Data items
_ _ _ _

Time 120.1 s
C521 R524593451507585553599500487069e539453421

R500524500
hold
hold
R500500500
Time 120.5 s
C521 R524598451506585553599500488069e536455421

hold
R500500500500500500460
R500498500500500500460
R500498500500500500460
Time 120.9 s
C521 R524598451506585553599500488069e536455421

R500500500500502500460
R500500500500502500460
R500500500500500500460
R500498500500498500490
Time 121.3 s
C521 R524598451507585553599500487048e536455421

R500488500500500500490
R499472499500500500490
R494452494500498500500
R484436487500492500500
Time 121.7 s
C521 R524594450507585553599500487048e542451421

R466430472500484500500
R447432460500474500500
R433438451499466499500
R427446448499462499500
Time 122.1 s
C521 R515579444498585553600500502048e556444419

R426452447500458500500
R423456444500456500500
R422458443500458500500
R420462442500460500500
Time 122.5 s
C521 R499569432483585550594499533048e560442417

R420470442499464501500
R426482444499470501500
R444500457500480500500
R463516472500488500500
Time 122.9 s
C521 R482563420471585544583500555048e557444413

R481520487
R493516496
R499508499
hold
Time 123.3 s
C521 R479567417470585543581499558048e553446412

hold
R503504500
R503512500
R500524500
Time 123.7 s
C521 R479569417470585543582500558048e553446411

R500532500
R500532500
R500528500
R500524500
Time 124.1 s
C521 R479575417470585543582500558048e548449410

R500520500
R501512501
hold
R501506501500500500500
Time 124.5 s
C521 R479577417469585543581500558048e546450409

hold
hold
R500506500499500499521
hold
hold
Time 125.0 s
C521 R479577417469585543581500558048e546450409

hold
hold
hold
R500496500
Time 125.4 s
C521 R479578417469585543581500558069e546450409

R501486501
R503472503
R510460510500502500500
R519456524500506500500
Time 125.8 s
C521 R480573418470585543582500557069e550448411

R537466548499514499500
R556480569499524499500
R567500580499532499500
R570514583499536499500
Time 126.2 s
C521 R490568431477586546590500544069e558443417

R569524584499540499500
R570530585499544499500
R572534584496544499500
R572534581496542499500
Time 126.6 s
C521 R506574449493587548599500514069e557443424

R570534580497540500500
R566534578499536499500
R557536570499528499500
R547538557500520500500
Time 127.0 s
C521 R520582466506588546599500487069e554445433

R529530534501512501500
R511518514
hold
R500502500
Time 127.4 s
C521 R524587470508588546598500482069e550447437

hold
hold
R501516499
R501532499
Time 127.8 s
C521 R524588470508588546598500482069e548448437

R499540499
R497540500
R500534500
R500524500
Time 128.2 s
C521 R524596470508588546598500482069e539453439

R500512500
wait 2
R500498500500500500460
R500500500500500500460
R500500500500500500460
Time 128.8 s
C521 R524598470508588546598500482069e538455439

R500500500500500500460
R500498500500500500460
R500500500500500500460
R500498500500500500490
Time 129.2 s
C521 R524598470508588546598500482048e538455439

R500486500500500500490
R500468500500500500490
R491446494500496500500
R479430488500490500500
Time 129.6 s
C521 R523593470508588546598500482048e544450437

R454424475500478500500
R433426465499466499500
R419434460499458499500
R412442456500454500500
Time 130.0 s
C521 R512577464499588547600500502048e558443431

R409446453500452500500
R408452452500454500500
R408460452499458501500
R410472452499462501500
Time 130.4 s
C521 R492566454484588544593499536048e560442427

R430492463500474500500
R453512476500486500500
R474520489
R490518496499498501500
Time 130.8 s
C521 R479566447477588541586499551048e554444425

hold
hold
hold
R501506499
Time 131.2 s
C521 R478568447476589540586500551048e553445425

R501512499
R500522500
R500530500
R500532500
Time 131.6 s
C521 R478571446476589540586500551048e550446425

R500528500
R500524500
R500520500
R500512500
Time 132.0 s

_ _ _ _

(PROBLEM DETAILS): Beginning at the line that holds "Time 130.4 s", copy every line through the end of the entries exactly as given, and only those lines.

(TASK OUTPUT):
Time 130.4 s
C521 R492566454484588544593499536048e560442427

R430492463500474500500
R453512476500486500500
R474520489
R490518496499498501500
Time 130.8 s
C521 R479566447477588541586499551048e554444425

hold
hold
hold
R501506499
Time 131.2 s
C521 R478568447476589540586500551048e553445425

R501512499
R500522500
R500530500
R500532500
Time 131.6 s
C521 R478571446476589540586500551048e550446425

R500528500
R500524500
R500520500
R500512500
Time 132.0 s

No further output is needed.